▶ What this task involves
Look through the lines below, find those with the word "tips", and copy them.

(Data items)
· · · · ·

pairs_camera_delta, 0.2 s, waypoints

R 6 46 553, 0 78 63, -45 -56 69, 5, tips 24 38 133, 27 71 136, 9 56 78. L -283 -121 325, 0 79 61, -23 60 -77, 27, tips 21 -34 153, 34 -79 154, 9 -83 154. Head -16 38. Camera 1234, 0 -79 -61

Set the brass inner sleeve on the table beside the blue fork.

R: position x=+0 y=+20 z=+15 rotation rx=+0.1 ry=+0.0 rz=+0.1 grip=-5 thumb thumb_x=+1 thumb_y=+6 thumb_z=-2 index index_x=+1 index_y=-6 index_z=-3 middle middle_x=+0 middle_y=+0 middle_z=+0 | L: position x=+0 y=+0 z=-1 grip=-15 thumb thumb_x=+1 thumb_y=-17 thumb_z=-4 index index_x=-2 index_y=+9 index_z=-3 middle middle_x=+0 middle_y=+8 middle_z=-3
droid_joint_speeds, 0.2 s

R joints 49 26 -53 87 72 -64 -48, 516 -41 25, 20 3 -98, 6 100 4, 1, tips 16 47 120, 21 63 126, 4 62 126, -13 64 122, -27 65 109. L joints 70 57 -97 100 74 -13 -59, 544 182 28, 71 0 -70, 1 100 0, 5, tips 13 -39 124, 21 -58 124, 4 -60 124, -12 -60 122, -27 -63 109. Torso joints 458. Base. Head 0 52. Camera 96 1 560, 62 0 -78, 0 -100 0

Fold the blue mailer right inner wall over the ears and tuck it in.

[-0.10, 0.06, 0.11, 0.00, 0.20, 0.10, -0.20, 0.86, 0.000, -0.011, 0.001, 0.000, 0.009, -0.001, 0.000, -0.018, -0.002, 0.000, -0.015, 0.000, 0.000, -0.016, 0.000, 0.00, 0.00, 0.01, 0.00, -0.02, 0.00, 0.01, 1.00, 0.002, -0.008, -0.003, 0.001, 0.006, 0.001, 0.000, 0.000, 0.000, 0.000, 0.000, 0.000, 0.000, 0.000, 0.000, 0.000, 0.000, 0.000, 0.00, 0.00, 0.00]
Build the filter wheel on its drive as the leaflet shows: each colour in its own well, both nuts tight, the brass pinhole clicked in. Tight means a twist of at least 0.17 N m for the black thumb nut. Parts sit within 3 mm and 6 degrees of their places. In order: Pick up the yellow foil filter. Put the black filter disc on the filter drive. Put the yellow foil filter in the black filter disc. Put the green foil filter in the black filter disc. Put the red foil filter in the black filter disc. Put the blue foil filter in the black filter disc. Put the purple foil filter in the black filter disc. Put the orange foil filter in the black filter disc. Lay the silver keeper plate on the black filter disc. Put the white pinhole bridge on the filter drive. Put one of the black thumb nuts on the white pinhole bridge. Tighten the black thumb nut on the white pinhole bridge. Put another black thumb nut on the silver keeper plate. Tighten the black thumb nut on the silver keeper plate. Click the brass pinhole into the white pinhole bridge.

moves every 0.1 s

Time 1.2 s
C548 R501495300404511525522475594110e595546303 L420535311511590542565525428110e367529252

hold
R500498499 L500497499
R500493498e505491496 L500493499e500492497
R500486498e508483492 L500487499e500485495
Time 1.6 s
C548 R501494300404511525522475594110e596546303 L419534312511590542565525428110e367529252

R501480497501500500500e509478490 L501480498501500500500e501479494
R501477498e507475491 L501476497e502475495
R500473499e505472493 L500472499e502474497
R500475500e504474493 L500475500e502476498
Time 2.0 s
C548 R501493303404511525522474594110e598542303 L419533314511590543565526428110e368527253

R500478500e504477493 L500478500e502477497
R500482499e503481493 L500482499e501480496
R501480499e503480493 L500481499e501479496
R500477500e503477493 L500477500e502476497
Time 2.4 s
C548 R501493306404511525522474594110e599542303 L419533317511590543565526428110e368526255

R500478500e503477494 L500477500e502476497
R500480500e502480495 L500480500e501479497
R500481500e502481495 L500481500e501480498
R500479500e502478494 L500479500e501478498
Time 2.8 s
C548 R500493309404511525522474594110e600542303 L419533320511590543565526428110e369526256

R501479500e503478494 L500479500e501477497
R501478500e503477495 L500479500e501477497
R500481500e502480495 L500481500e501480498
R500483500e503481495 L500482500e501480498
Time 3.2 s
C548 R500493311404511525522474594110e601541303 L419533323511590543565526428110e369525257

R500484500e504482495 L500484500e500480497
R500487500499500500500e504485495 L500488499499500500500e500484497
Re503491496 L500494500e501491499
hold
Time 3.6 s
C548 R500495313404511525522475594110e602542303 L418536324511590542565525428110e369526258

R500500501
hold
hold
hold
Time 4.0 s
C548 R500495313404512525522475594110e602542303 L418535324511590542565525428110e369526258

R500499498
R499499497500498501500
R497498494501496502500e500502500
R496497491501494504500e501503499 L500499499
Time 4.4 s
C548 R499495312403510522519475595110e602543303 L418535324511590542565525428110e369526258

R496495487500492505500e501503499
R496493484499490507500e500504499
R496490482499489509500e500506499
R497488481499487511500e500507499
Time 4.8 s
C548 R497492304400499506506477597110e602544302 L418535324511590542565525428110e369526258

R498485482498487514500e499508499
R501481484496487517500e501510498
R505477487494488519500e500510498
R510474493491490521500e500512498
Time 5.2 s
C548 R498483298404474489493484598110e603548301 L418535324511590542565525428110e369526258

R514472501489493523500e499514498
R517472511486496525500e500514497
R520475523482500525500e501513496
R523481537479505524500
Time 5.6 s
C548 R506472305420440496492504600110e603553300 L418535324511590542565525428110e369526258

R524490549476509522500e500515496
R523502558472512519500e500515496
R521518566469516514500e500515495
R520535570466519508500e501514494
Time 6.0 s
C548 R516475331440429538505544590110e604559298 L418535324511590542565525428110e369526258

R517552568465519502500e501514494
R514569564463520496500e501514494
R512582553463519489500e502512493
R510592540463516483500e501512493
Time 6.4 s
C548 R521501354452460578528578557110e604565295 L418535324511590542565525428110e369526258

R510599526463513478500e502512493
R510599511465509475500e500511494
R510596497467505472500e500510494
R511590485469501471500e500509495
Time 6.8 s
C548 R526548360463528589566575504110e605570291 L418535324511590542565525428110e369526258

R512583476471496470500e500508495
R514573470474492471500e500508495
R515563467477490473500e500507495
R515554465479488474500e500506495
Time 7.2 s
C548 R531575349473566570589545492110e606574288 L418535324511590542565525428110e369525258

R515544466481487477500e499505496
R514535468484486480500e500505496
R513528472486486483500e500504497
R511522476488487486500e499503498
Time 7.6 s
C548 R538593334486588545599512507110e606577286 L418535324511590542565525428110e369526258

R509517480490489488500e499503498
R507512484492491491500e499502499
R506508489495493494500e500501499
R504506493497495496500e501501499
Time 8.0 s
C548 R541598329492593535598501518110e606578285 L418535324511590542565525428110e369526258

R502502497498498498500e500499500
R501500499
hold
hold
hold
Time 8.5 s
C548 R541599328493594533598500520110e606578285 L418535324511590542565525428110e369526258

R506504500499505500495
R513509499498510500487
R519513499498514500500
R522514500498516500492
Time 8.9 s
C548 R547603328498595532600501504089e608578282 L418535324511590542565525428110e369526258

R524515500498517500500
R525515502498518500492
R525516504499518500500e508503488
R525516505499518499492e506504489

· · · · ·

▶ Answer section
R 6 46 553, 0 78 63, -45 -56 69, 5, tips 24 38 133, 27 71 136, 9 56 78. L -283 -121 325, 0 79 61, -23 60 -77, 27, tips 21 -34 153, 34 -79 154, 9 -83 154. Head -16 38. Camera 1234, 0 -79 -61
R joints 49 26 -53 87 72 -64 -48, 516 -41 25, 20 3 -98, 6 100 4, 1, tips 16 47 120, 21 63 126, 4 62 126, -13 64 122, -27 65 109. L joints 70 57 -97 100 74 -13 -59, 544 182 28, 71 0 -70, 1 100 0, 5, tips 13 -39 124, 21 -58 124, 4 -60 124, -12 -60 122, -27 -63 109. Torso joints 458. Base. Head 0 52. Camera 96 1 560, 62 0 -78, 0 -100 0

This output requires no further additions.